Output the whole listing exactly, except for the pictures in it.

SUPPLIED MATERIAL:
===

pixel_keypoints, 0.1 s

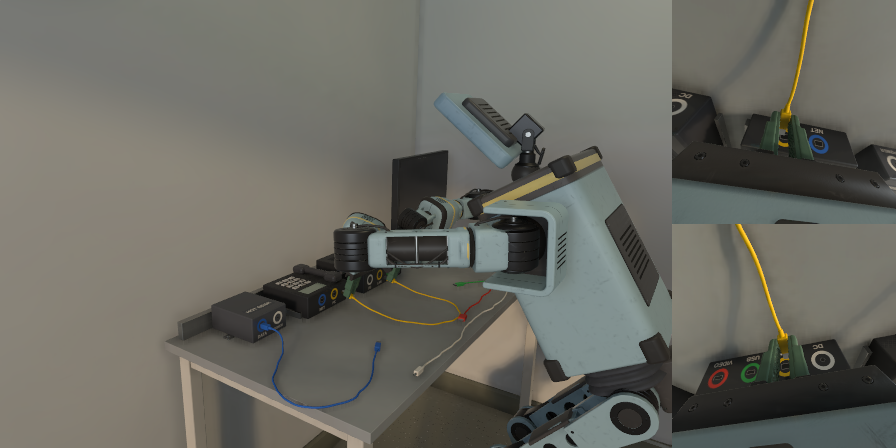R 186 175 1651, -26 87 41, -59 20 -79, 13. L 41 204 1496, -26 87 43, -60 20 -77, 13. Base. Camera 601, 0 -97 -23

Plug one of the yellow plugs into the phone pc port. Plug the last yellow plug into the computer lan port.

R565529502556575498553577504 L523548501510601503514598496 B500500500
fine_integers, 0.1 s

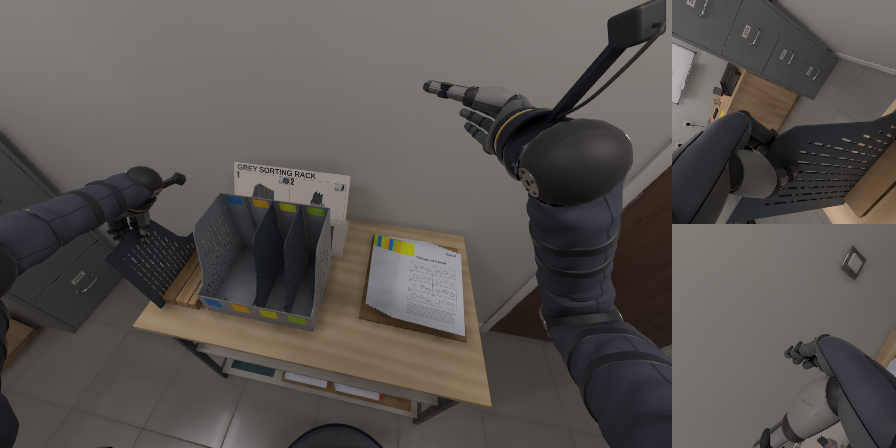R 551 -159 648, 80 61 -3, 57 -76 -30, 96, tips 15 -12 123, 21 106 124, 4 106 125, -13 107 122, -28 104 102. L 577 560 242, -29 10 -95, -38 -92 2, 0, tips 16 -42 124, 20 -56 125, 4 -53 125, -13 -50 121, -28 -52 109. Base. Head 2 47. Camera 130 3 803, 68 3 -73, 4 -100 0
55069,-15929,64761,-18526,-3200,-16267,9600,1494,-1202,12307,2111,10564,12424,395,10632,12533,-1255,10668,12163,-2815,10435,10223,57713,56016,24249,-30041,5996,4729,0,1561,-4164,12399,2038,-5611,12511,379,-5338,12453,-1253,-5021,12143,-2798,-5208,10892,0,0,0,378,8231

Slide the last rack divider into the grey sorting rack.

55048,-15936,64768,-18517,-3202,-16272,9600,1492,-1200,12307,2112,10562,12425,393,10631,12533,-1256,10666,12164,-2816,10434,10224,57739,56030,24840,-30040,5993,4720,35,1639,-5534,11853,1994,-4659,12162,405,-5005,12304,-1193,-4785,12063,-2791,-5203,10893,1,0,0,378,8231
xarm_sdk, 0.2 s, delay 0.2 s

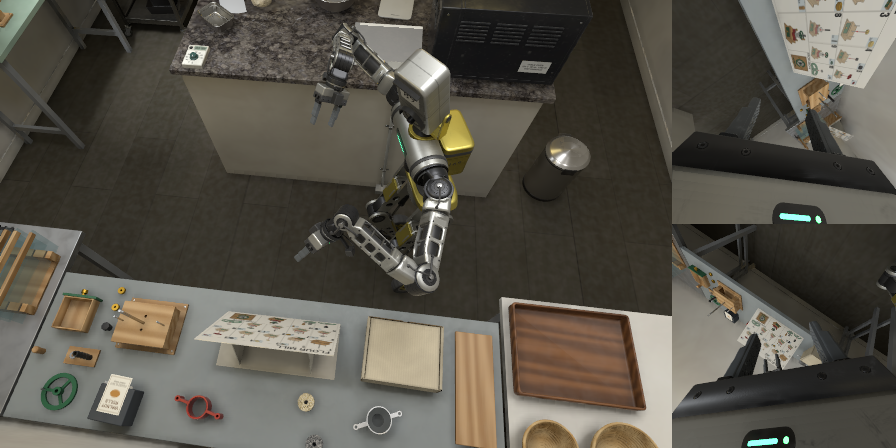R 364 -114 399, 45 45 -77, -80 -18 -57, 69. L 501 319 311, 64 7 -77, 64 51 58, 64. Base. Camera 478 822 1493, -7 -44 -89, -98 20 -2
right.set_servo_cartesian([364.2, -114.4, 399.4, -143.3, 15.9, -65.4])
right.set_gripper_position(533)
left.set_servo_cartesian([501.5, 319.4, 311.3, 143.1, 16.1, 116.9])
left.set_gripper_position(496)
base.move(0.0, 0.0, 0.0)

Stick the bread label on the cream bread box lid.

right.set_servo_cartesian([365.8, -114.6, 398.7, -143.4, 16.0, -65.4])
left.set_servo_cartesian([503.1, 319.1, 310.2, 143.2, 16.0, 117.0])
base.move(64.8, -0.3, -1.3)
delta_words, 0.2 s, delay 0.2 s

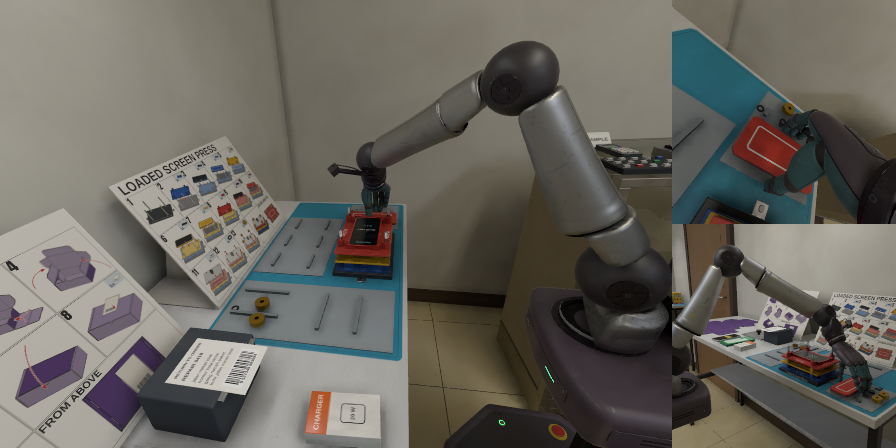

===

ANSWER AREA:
pixel_keypoints, 0.1 s

R 186 175 1651, -26 87 41, -59 20 -79, 13. L 41 204 1496, -26 87 43, -60 20 -77, 13. Base. Camera 601, 0 -97 -23

Plug one of the yellow plugs into the phone pc port. Plug the last yellow plug into the computer lan port.

R565529502556575498553577504 L523548501510601503514598496 B500500500
fine_integers, 0.1 s

R 551 -159 648, 80 61 -3, 57 -76 -30, 96, tips 15 -12 123, 21 106 124, 4 106 125, -13 107 122, -28 104 102. L 577 560 242, -29 10 -95, -38 -92 2, 0, tips 16 -42 124, 20 -56 125, 4 -53 125, -13 -50 121, -28 -52 109. Base. Head 2 47. Camera 130 3 803, 68 3 -73, 4 -100 0
55069,-15929,64761,-18526,-3200,-16267,9600,1494,-1202,12307,2111,10564,12424,395,10632,12533,-1255,10668,12163,-2815,10435,10223,57713,56016,24249,-30041,5996,4729,0,1561,-4164,12399,2038,-5611,12511,379,-5338,12453,-1253,-5021,12143,-2798,-5208,10892,0,0,0,378,8231

Slide the last rack divider into the grey sorting rack.

55048,-15936,64768,-18517,-3202,-16272,9600,1492,-1200,12307,2112,10562,12425,393,10631,12533,-1256,10666,12164,-2816,10434,10224,57739,56030,24840,-30040,5993,4720,35,1639,-5534,11853,1994,-4659,12162,405,-5005,12304,-1193,-4785,12063,-2791,-5203,10893,1,0,0,378,8231
xarm_sdk, 0.2 s, delay 0.2 s

R 364 -114 399, 45 45 -77, -80 -18 -57, 69. L 501 319 311, 64 7 -77, 64 51 58, 64. Base. Camera 478 822 1493, -7 -44 -89, -98 20 -2
right.set_servo_cartesian([364.2, -114.4, 399.4, -143.3, 15.9, -65.4])
right.set_gripper_position(533)
left.set_servo_cartesian([501.5, 319.4, 311.3, 143.1, 16.1, 116.9])
left.set_gripper_position(496)
base.move(0.0, 0.0, 0.0)

Stick the bread label on the cream bread box lid.

right.set_servo_cartesian([365.8, -114.6, 398.7, -143.4, 16.0, -65.4])
left.set_servo_cartesian([503.1, 319.1, 310.2, 143.2, 16.0, 117.0])
base.move(64.8, -0.3, -1.3)
delta_words, 0.2 s, delay 0.2 s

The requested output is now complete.